Anglais, de leur terroir ils ont gardé le goût,
Et, sans être gênés par les rimes françaises,
Les coudes sur la table, ils vont prendre leurs aises :
Vous les excuserez s’ils ne sont pas parfaits.
Après tout, c’est ainsi que Shakspear les a faits ;
Que les a vus passer sa haute fantaisie,
Dorés par un reflet de vin de Malvoisie.
Du fond de la taverne, où rêveur il songeait,
De son vaste cerveau m’élançant d’un seul jet,
J’apparus tout à coup, riant, vermeil, énorme,
Et le Bacchus du Nord s’incarna sous ma forme.
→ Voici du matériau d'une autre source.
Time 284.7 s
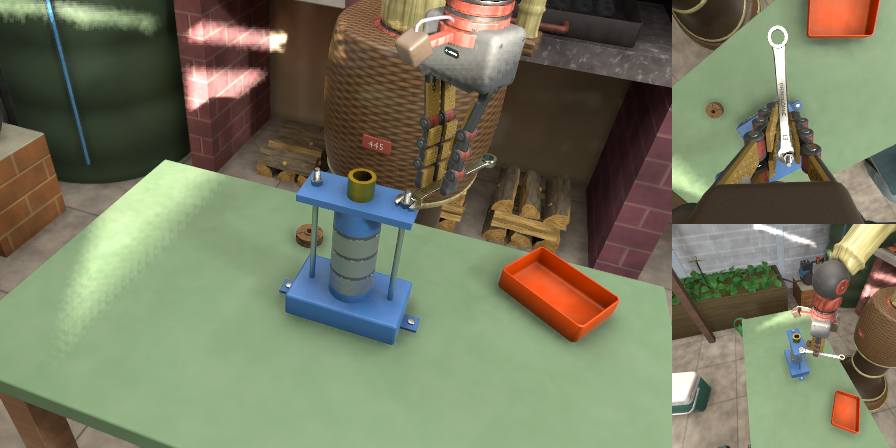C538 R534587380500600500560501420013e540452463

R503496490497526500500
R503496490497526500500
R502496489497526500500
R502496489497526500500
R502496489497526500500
La pourpre de mon sang est faite de vin pur ;
Sur un pied chancelant je porte un esprit sûr,
Et ma gaîté pétille, ainsi qu’au bord du verre,
En globules d’argent une mousse légère ;
Car tout ce que je bois se résout en esprit,
Et la triste Albion par mes lèvres sourit ;
La bonne humeur du prince à la mienne s’allume,
Ma verve est le soleil de toute cette brume,
Et mon ivresse ardente, où chaque mot reluit,
Tire un feu d’artifice au milieu de leur nuit.
C’est fort bien John Falstaff ; mais que dit la morale :
Une telle conduite est un affreux scandale !
Public, rassure-toi : toujours au dénoûment
Pour des gueux comme nous paraît le châtiment ;
Attends-le sans colère, et souffre que je rentre
Pour me rougir le nez et mettre mon faux ventre.